Second Vth Correction Stop Period
After that, during the Vth correction stop period, the signal line drive circuit 23 switches the voltage of the signal line DTL from the voltage Vofs to the voltage Vsig.
Writing·μ Correction Period
After the Vth correction stop period is completed, writing and μ correction are performed. More specifically, while the voltage of the signal line DTL is at the voltage Vsig, the scanning line drive circuit 24 raises the voltage of the scanning line WSL from the voltage Voff to the voltage Von (Tb), and the gate of the driving transistor Tr1 is connected to the signal line DTL. Thereby, the gate voltage of the driving transistor Tr1 is changed to the voltage Vsig. At this time, an anode voltage of the organic EL element 11 at this stage is still smaller than a threshold voltage Ve1 of the organic EL element 11, so the organic EL element 11 is cut off. Therefore, the current Ids flows into an element capacitance (not illustrated) of the organic EL element 11, and the element capacitance is charged, so the source voltage Vs is increased only by a voltage ΔV, and then the potential difference Vgs reaches Vsig+Vth−ΔV. Thus, μ correction is performed concurrently with writing. In this case, the larger mobility μ of the driving transistor Tr1 is, the more the voltage ΔV is increased, so when the potential difference Vgs is reduced only by the voltage ΔV before light emission, variations in mobility among the pixel circuits 14 are preventable.
Bootstrap Period (Tb)
Next, the scanning line drive circuit 24 drops the voltage of the scanning line WSL from the voltage Von to the voltage Voff (T7). Thereby, the gate of the driving transistor Tr1 is turned into a floating state, and the current Id flows between the drain and the source of the driving transistor Tr1 in a state in which the voltage Vgs between the gate and the source of the driving transistor Tr1 is kept constant. As a result, the source voltage Vs is increased, and the gate voltage of the driving transistor Tr1 is also increased in conjunction with the source voltage Vs. In addition, a writing·μ correction period and a bootstrap period correspond to specific examples of “a first period” in the invention.
Light-Off Period
Next, immediately before, at the moment, or immediately after when the organic EL element 11 starts emitting light in the previous bootstrap period, the power source line drive circuit 25 drops the voltage of the power source line DSL from the voltage Vcc to the voltage Vini (T9). Thereby, the source voltage Vs is decreased to the voltage Vini, and the organic EL element 11 stays off, or light emission from the organic EL element 11 stops instantly. In other words, the power source line drive circuit 25 applies the falling signal 25A (a first light-off control signal) to the power source line DSL to stop the steady current flowing through the selected organic EL element 11.

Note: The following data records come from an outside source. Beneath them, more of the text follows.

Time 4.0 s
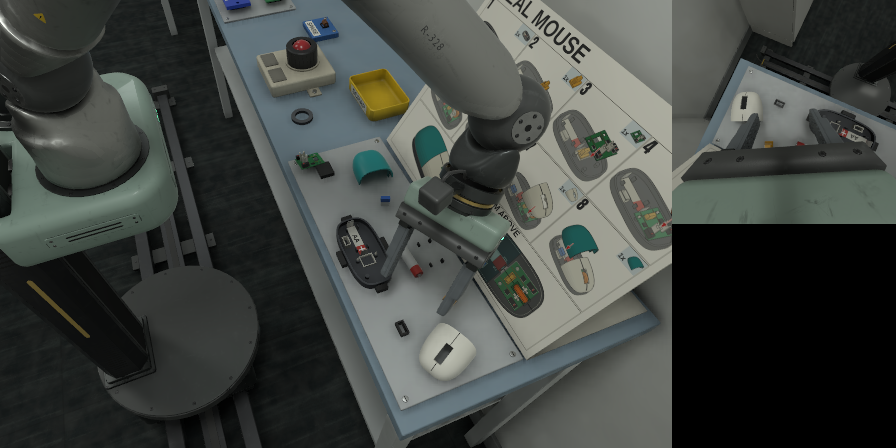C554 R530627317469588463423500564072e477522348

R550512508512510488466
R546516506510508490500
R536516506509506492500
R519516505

In this case, the bootstrap period (from T7 to T8) is too short to reach the time when the organic EL element 11 starts emitting light. Moreover, the bootstrap period (from T7 to T8) is too short for a viewer (not illustrated) to discriminate between light emission from the organic EL element 11 in the bootstrap period and light emission from the organic EL element 11 in a light-on period which will be described later. Moreover, a light-off period (from T8 to T9) is changed according to the light-on period which will be described later, and plays a role as an adjustment period when changing the light-on period. In addition, the light-off period correspond to a specific example of “a second period” in the invention.
Light-On Period (Te)
Next, the power source line drive circuit 25 raises the voltage of the power source line DSL from the voltage Vini to the voltage Vcc (T9). Thereby, the current Id flows between the drain and the source of the driving transistor Tr1 in a state in which the voltage Vgs between the gate and the source of the driving transistor Tr1 is kept constant. In other words, the power source line drive circuit 25 applies the rising signal 25B (a light-on control signal) to the power source line DSL, thereby a steady current is allowed to flow into the selected organic E1 element 11. As a result, the source voltage Vs is increased, and the gate voltage of the driving transistor Tr1 is also increased in conjunction with the source voltage Vs. Thus, a bootstrap occurs again, and as a result, the organic EL element 11 emits light with desired luminance. In addition, the light-on period corresponds to a specific example of “a third period” in the invention.
Vth Correction Preparation Period (Td)
After that, the display 1 executes the above-described processes (the Vth correction preparation period, the Vth correction period, the Vth correction stop period, the writing·μ correction period, the bootstrap period, the light-off period and the light-on period) in each frame period. In this case, at a boundary between the previous frame period (an nth frame period in
In the display 1 according to the embodiment, as described above, when the on/off state of the pixel circuit 14 in each pixel 12 is controlled, and a drive current is injected into the organic EL elements 11 of each pixel 12, the organic EL elements 11 emit light by the recombination of electrons and holes. The light is multiply reflected between the anode and the cathode, and then passes through the cathode or the like to be extracted. As a result, an image is displayed on the display panel 10.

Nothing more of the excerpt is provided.